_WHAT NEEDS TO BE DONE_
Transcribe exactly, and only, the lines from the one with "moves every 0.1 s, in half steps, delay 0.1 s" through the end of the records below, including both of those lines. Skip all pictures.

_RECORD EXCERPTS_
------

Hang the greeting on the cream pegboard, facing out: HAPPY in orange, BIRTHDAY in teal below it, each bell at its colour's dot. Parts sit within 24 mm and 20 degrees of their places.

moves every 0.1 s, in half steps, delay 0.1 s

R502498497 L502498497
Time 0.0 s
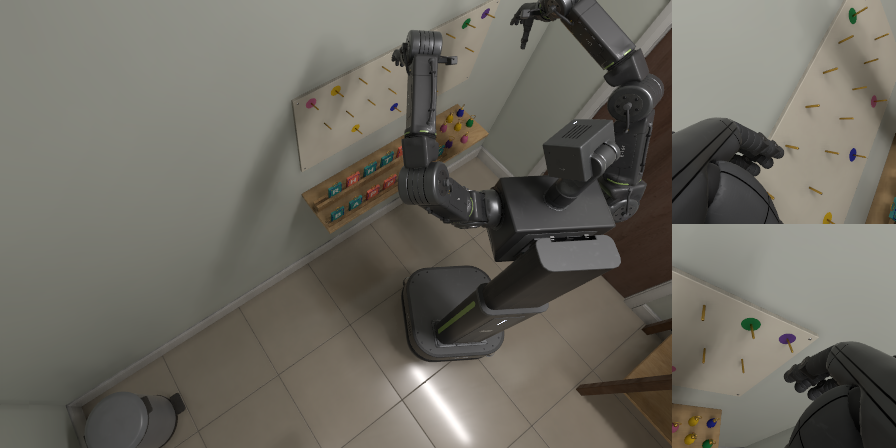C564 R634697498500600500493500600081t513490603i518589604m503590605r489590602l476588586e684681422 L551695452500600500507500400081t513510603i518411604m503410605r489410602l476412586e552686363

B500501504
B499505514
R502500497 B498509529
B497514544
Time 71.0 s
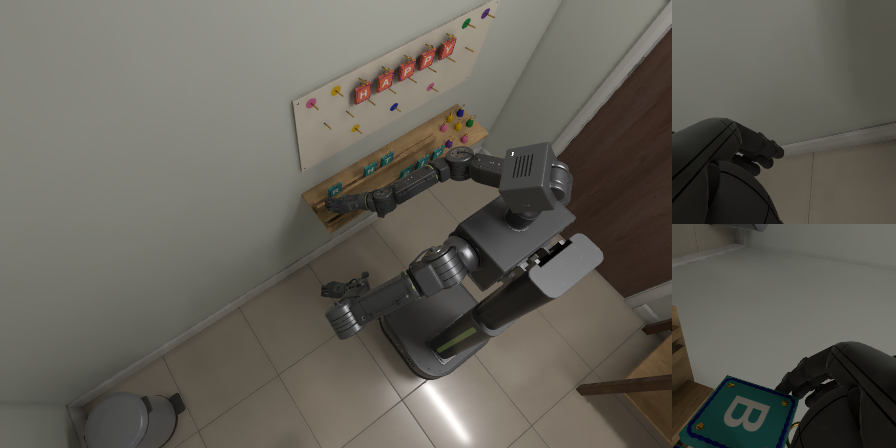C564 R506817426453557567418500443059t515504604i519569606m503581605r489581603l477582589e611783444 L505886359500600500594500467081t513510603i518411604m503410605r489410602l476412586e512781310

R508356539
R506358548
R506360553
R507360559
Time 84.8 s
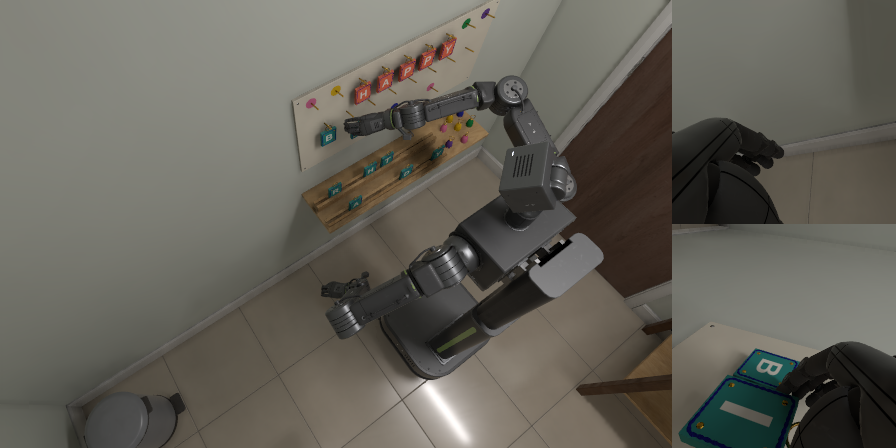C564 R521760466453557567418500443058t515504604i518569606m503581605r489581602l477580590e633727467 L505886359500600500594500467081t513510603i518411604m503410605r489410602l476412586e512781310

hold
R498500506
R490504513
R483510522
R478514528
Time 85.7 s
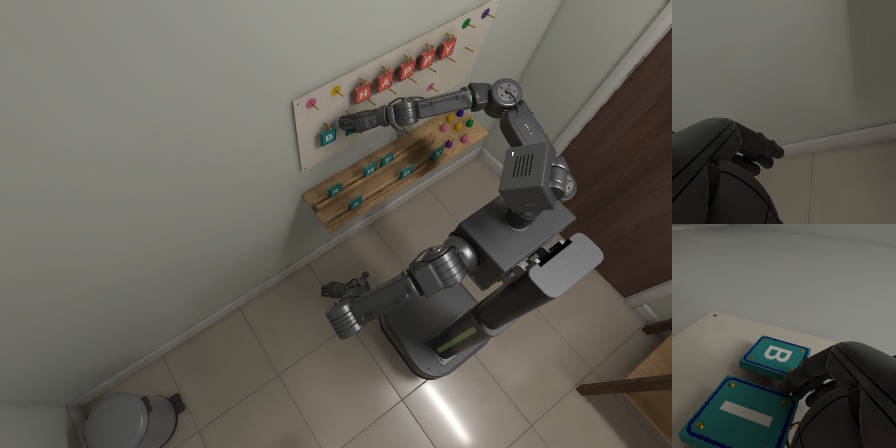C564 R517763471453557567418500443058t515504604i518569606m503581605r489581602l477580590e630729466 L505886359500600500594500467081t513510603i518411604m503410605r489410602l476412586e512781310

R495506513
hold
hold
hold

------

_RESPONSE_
moves every 0.1 s, in half steps, delay 0.1 s

R502498497 L502498497
Time 0.0 s
C564 R634697498500600500493500600081t513490603i518589604m503590605r489590602l476588586e684681422 L551695452500600500507500400081t513510603i518411604m503410605r489410602l476412586e552686363

B500501504
B499505514
R502500497 B498509529
B497514544
Time 71.0 s
C564 R506817426453557567418500443059t515504604i519569606m503581605r489581603l477582589e611783444 L505886359500600500594500467081t513510603i518411604m503410605r489410602l476412586e512781310

R508356539
R506358548
R506360553
R507360559
Time 84.8 s
C564 R521760466453557567418500443058t515504604i518569606m503581605r489581602l477580590e633727467 L505886359500600500594500467081t513510603i518411604m503410605r489410602l476412586e512781310

hold
R498500506
R490504513
R483510522
R478514528
Time 85.7 s
C564 R517763471453557567418500443058t515504604i518569606m503581605r489581602l477580590e630729466 L505886359500600500594500467081t513510603i518411604m503410605r489410602l476412586e512781310

R495506513
hold
hold
hold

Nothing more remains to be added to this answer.